An excellent temper, with a slight degree of subacid humor; learning, wit, and drollery, the more poignant that they were a little marked by the peculiarities of an old bachelor; a soundness of thought, rendered more forcible by an occasional quaintness of expression—these were the qualities in which the creature of my imagintion resembled my benevolent and excellent friend.—Sir W. Scott.

The merit of The Antiquary as a novel rests on the inimitable delineation of Oldbuck, that model of black-letter and Roman-camp antiquaries, whose oddities and conversation are rich and racy as any of the old crusted port that John of the Girnel might have held in his monastic cellars.—Chambers, English Literature, ii. 586.

Oldcastle (Sir John), a drama by Anthony Munday (1600).
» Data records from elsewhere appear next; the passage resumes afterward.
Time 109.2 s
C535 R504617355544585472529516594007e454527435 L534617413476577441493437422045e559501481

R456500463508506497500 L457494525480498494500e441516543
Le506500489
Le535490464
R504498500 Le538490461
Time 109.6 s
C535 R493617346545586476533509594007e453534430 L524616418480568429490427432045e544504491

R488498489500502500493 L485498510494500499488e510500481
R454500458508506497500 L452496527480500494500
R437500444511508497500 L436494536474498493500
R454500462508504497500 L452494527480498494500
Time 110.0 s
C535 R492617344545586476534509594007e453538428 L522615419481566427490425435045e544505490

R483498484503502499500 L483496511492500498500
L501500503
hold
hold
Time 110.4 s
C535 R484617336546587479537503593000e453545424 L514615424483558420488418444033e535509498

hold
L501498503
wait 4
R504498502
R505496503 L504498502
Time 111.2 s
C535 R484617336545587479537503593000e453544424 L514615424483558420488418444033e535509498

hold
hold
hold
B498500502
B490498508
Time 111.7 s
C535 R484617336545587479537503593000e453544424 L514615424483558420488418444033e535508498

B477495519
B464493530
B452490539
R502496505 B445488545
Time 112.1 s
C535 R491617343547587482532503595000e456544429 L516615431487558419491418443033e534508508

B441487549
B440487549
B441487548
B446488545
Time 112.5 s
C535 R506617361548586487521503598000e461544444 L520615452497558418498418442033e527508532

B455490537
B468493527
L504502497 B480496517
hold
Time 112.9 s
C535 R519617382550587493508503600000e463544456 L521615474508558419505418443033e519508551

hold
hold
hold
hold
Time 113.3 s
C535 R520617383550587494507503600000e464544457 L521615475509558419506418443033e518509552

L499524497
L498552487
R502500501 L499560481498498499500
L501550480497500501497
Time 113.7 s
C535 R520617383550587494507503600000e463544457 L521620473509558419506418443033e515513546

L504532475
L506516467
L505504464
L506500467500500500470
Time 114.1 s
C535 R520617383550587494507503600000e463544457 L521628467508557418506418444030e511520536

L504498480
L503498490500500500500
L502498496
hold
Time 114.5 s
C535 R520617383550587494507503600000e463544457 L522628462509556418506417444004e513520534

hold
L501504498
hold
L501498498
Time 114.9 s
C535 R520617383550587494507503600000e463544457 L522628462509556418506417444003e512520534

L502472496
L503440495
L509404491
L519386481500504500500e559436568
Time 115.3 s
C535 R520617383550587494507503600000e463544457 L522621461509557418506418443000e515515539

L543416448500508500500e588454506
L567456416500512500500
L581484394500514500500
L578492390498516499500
This play appeared with the name of Shakespeare on the title-page.

Old Sledge. Game of cards that, played at the “Settlemint”—(a group of log huts) among the Tennessee mountains, has a fatal fascination for Josiah Tait, who loses to a former suitor of the woman he has married everything he owns. The property is restored through the unexpected magnanimity of the winner, and the playing of Old Sledge becomes a lost art at the “Settlemint.”—Charles Egbert Craddock, In the Tennessee Mountains (1884).

Oldworth, of Oldworth Oaks, a wealthy squire, liberally educated, very hospitable, benevolent, humorous, and whimsical. He brings up Maria, “the maid of the Oaks” as his ward, but she is his daughter and heiress.—J Burgoyne, The Maid of the Oaks (1779).

Ole ’Stracted, a superannuated negro, formerly a slave, whose fancy is to wait in a hut on the old plantation for his master’s return. He was “sold South” forty years before, and his young master promised to go down next summer and buy him back. The poor fellow has saved in these years twelve hundred dollars to pay for his freedom. Unknown to himself or to them, his son and daughter-in-law minister to him in his last moments. He has put on his clean shirt, sure that “young marster” will come to-day. Rising to his feet he cries out:

“Heah de one you lookin’ for, Marster! Mymy—heah’s Little Ephrum!”